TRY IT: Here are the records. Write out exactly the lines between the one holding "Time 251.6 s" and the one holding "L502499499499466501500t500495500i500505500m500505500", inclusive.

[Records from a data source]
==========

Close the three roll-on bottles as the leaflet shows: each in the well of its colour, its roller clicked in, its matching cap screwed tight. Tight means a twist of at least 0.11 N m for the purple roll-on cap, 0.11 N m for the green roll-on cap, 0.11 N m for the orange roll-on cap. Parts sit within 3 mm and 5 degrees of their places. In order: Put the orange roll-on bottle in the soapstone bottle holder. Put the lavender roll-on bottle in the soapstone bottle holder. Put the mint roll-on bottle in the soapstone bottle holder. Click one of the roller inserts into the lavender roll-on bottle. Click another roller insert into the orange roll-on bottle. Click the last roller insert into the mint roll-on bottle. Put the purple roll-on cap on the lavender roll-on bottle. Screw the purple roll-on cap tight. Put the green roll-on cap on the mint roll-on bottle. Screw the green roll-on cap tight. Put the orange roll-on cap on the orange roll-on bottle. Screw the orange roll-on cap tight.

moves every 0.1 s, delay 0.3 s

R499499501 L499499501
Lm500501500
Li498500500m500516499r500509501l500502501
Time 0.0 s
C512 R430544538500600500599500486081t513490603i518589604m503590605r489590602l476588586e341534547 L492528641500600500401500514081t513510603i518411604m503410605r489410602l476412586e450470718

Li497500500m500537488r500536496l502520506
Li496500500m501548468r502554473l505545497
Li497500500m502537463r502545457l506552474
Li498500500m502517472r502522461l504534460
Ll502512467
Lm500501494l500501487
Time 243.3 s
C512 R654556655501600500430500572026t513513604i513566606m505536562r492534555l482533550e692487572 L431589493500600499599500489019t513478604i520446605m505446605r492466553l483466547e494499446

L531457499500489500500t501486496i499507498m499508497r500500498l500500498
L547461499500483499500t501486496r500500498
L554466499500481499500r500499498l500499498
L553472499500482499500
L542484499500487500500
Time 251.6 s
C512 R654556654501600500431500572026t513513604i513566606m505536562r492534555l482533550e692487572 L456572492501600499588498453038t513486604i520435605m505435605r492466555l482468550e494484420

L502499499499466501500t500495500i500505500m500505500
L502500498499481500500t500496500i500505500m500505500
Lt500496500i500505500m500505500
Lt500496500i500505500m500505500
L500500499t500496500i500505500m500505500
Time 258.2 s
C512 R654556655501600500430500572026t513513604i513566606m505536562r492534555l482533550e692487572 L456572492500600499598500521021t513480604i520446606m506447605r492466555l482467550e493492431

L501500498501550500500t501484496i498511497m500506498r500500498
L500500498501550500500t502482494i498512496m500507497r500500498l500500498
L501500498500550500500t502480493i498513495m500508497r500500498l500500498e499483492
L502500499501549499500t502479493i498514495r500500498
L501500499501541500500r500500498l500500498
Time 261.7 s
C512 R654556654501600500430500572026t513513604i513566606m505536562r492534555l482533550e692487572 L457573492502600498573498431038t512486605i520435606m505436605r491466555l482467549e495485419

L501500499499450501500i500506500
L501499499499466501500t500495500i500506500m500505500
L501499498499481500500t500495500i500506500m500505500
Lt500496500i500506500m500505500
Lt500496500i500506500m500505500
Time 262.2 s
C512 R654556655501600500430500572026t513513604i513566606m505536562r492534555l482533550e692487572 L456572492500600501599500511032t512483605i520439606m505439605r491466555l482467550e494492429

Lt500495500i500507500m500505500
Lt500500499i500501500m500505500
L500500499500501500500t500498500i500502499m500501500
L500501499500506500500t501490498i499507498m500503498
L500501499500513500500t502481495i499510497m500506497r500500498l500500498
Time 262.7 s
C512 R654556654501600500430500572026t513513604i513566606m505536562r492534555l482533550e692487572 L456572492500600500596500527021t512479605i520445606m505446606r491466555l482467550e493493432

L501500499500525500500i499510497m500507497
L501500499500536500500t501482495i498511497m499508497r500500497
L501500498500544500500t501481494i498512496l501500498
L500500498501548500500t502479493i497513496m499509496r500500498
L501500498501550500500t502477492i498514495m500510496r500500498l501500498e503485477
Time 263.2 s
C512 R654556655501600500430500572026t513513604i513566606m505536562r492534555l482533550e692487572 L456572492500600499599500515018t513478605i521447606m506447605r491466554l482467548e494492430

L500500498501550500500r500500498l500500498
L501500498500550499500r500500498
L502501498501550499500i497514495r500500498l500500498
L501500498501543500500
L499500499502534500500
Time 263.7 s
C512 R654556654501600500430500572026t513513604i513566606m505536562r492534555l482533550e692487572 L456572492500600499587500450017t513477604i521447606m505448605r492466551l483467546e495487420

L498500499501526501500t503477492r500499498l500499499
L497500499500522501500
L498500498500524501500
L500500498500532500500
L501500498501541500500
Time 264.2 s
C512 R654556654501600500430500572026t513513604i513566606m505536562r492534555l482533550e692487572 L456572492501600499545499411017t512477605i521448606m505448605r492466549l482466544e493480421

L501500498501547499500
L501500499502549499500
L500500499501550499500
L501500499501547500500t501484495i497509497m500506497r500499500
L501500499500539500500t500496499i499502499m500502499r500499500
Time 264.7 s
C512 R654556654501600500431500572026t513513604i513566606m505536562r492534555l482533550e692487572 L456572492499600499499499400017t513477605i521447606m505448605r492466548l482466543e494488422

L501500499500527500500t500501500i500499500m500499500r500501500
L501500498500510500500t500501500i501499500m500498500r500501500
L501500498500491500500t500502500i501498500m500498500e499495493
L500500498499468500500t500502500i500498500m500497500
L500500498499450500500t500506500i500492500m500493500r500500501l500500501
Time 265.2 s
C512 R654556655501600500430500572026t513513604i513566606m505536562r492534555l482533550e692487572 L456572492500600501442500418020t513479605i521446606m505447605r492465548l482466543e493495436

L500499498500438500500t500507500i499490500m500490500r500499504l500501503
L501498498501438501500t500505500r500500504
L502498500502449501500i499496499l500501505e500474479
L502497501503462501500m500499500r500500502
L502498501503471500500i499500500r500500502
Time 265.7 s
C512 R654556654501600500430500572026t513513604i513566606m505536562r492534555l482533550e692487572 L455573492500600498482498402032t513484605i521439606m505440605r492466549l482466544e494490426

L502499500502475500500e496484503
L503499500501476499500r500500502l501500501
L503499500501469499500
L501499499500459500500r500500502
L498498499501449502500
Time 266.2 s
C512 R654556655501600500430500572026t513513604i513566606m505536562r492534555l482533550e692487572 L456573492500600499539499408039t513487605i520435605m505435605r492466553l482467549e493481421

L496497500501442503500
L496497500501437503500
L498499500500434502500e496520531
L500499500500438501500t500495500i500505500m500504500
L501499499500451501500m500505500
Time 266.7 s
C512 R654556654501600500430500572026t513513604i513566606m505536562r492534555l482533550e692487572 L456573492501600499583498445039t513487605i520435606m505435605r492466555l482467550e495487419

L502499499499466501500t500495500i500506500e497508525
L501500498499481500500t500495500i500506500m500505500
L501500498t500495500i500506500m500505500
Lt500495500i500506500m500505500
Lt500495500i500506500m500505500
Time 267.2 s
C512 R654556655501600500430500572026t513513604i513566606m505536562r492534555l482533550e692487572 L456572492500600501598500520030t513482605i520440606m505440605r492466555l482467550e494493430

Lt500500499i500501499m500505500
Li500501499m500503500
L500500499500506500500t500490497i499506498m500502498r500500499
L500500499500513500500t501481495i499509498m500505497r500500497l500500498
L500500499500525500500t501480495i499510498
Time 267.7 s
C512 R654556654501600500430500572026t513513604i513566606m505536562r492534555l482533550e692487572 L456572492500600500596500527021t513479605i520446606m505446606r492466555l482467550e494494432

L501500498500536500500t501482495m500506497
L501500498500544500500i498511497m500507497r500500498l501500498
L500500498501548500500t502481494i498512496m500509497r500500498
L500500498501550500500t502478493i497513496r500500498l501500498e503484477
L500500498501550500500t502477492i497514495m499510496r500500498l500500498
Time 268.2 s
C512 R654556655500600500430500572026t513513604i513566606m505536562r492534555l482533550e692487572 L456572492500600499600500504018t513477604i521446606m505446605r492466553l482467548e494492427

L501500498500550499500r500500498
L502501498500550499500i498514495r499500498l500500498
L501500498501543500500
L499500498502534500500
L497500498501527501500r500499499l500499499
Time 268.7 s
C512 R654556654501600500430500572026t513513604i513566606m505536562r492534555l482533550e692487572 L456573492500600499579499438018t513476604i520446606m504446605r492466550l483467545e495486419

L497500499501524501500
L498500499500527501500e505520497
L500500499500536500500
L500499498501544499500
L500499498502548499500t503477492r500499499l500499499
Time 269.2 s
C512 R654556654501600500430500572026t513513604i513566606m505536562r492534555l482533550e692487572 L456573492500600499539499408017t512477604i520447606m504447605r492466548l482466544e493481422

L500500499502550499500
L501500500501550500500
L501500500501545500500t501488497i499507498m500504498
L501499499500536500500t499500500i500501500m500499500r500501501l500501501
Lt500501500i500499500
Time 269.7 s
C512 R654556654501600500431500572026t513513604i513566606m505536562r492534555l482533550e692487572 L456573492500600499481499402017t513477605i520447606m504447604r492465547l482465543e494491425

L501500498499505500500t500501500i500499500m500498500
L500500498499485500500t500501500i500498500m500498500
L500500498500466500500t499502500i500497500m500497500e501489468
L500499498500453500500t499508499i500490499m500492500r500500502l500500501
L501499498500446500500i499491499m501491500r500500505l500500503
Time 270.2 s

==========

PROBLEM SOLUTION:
Time 251.6 s
C512 R654556654501600500431500572026t513513604i513566606m505536562r492534555l482533550e692487572 L456572492501600499588498453038t513486604i520435605m505435605r492466555l482468550e494484420

L502499499499466501500t500495500i500505500m500505500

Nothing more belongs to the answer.